Note: This broadside is part of our annual translation special feature in which we feature two broadsides—one by a poet writing in a language indigenous to the Americas.

Collaborators’ Q&A

What surprised you about this collaborative piece?
Poet Joan Naviyuk Kane: The visual image could be the photographic negative of topography from the air, a cell, or the detail from a larger work.
Artist Lisa Sette: The poem carried me to unusual strands of memories.

Do you see an overlap between the act of translation and the act of responding visually to a piece of literature?
Poet Joan Naviyuk Kane: Yes—a poem opens up language into a lyric moment. A visual response to literature can be the lyric moment made visible.

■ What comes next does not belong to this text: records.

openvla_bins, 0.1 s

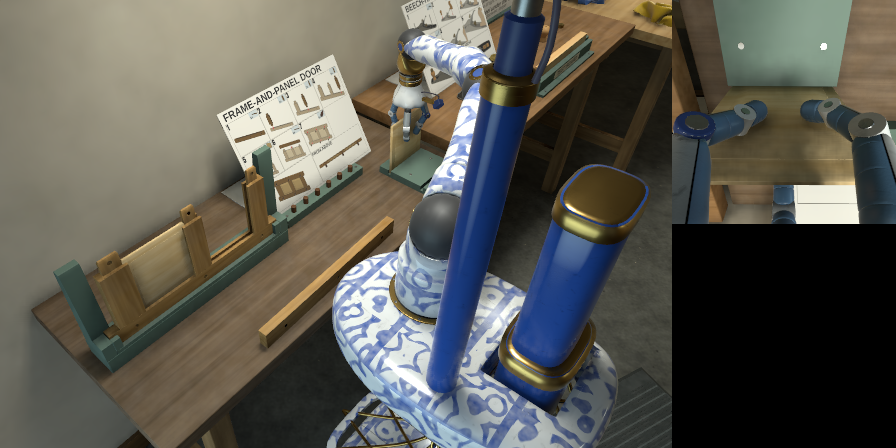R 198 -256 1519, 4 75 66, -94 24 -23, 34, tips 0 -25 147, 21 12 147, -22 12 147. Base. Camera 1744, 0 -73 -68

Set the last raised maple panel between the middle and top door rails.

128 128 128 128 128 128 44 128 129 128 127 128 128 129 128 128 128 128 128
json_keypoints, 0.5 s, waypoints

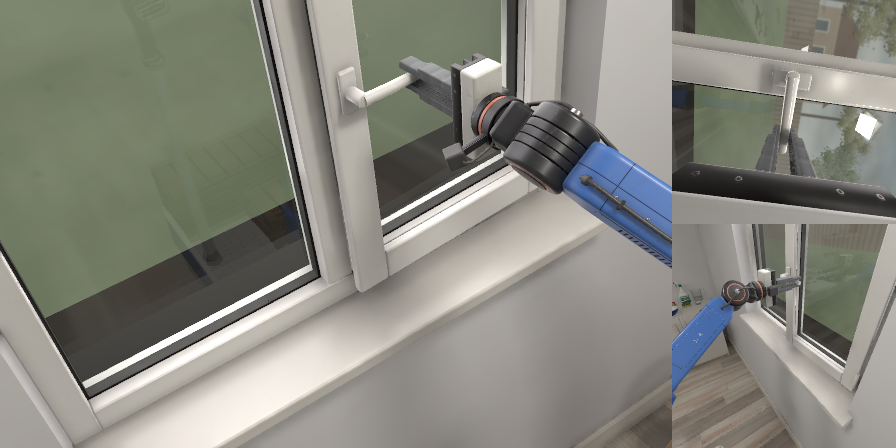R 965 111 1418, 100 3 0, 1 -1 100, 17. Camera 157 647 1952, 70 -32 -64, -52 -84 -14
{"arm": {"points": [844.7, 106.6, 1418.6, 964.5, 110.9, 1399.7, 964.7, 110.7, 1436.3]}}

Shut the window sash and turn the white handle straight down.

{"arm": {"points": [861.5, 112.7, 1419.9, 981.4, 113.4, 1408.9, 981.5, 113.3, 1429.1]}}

How does translation fit into your creative life?
Poet Joan Naviyuk Kane: As I adapt my creative identity, I move between the language of the everyday and the language that continues beyond me and before me.

Why this poem?
Artist Lisa Sette: It is a very emotionally active poem that pulls me to the earth.

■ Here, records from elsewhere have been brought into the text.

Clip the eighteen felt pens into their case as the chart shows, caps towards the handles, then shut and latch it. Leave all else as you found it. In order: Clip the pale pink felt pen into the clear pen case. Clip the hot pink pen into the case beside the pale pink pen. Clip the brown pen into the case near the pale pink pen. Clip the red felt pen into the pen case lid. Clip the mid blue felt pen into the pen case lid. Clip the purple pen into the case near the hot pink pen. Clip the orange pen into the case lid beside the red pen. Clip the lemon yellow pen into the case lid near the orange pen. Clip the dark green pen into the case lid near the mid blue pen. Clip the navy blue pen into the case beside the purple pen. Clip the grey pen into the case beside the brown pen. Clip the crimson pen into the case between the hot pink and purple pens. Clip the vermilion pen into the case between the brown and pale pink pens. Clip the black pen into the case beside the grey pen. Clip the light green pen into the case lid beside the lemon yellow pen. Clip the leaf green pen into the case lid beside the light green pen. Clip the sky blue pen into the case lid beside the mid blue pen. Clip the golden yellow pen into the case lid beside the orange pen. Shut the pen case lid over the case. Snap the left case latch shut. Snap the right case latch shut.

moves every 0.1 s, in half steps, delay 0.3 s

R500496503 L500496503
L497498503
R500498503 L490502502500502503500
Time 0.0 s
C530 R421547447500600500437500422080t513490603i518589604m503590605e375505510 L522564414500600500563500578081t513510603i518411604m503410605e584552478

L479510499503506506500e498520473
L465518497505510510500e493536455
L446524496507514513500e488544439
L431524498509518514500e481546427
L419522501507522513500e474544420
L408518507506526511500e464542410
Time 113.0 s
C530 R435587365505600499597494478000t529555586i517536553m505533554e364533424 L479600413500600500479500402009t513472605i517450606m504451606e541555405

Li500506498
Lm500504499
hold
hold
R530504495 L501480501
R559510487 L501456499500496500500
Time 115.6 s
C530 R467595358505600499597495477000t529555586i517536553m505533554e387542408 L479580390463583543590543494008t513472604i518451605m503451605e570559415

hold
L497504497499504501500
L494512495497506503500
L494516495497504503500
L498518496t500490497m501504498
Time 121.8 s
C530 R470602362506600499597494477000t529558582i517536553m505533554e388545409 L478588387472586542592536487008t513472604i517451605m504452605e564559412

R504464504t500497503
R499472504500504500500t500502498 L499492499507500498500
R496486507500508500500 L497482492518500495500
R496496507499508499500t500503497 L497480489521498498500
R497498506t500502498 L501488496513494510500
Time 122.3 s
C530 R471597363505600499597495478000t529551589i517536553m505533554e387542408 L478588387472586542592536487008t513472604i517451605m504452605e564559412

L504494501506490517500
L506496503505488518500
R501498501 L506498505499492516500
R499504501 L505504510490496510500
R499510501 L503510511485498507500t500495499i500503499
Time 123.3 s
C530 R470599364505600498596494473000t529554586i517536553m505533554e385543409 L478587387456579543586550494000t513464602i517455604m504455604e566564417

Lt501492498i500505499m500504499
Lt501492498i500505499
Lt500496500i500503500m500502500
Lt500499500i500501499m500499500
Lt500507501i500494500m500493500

Read any good books lately?
Poet Joan Naviyuk Kane: Miljenko Jergović’s beautiful novel, Mama Leone.
Artist Lisa Sette: Just started The Motion Of Light In Water: Sex And Science Fiction Writing In The East Village by Samuel R. Delany—loving it.

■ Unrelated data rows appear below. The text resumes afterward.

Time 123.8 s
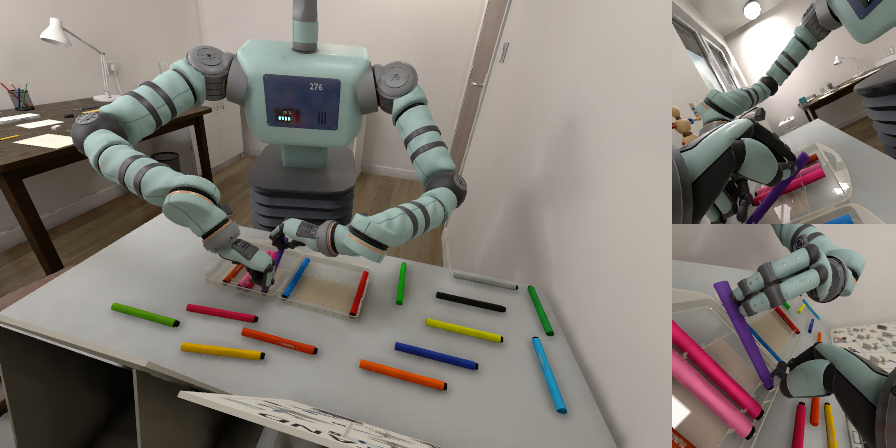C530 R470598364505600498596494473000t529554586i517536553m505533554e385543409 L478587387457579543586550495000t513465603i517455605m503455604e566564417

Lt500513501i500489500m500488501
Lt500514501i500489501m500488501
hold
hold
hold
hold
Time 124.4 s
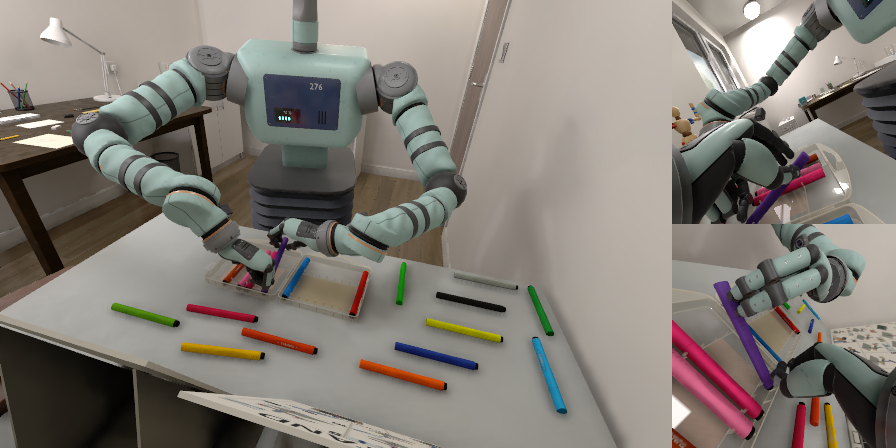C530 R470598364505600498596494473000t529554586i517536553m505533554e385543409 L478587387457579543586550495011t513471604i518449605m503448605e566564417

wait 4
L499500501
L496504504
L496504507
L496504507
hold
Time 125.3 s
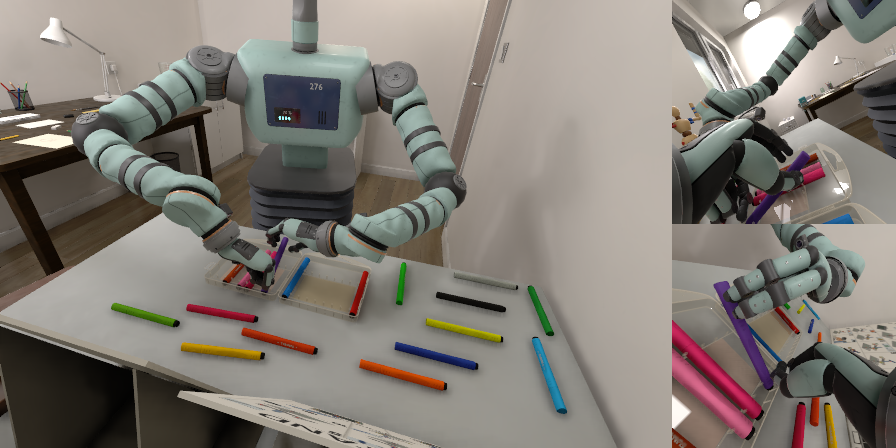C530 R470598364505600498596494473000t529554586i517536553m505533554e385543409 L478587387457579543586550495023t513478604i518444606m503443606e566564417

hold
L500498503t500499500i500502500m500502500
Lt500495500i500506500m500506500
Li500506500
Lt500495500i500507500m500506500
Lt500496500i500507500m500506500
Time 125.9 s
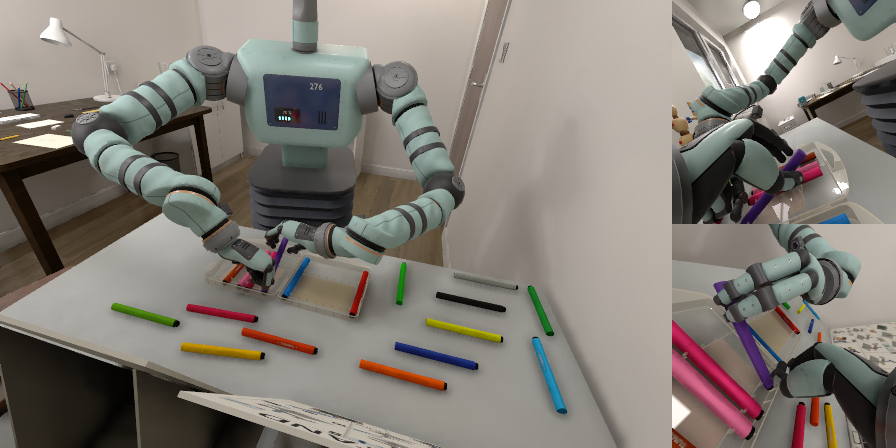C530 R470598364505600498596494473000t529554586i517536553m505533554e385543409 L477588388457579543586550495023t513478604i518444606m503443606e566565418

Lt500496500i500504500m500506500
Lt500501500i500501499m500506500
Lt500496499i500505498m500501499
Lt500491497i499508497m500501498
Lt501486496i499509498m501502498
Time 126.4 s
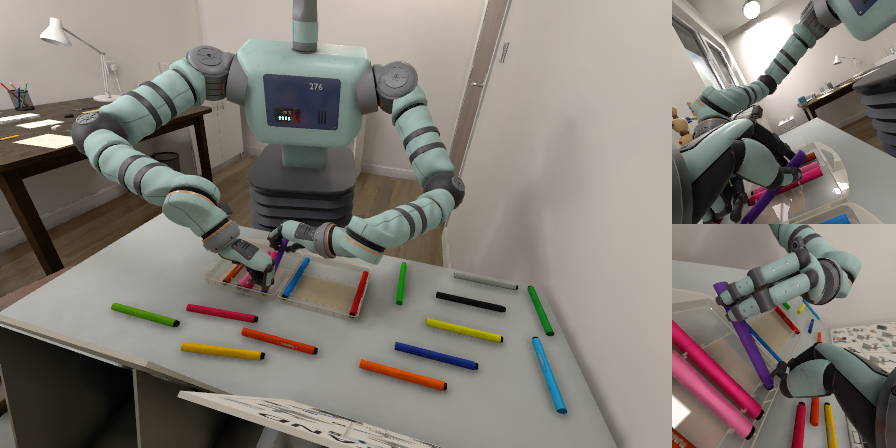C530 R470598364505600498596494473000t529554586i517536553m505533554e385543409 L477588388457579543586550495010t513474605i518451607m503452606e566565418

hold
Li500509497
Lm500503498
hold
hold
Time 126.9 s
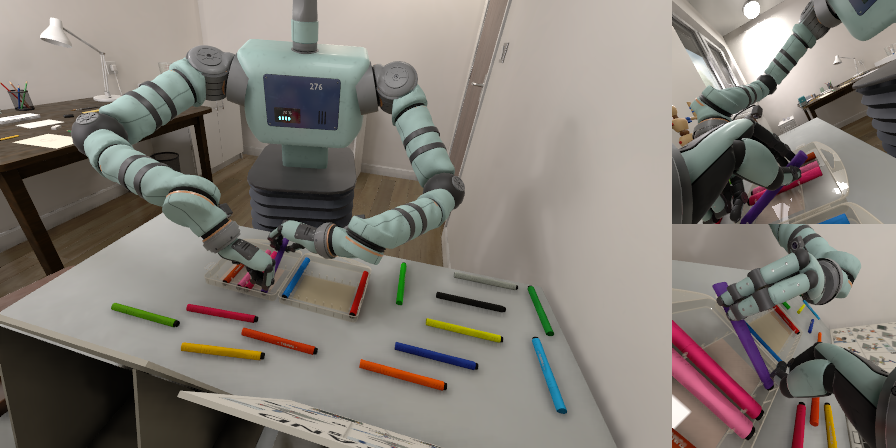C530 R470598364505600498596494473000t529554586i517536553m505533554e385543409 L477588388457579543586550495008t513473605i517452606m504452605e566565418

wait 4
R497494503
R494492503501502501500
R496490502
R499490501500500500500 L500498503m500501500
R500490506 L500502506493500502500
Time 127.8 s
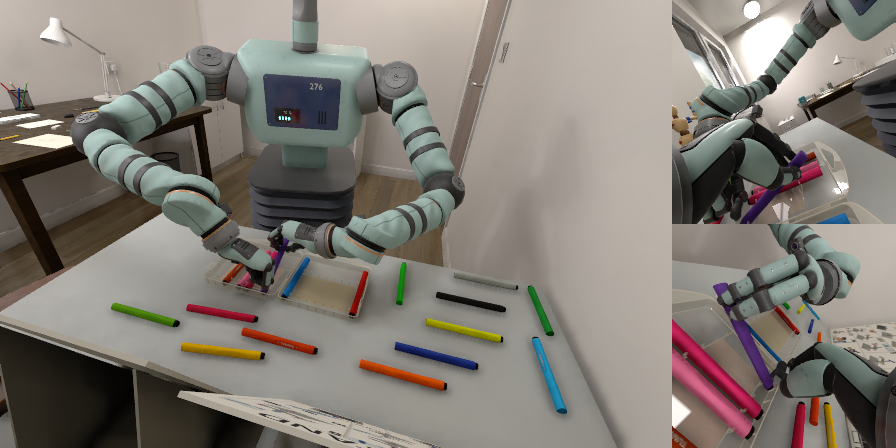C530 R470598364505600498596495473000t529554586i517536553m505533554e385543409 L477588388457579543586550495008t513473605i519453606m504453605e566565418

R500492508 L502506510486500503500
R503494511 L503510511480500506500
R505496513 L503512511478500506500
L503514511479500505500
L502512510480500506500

Seen any great art lately?
Poet Joan Naviyuk Kane: Susie Silook came to Anchorage from Adak and brought her most recent work, a sculpture of a woman with a triptych of faces. And I’m working in the archives and collections of the Anchorage Museum through the Polar Lab initiative—looking at pieces that came from the Sunarit Associates workshop in Nome, carvings and prints and masks by Peter Seeganna, Joe and Ron Senungetuk, and my grandfather John Kokuluk.
Artist Lisa Sette: Adrain Chesser’s The Return, an amazing collection of photographs by Chesser and writing by Timothy Eagle that captures the nomadic existence of a small group of people that Chesser and Eagle traveled with.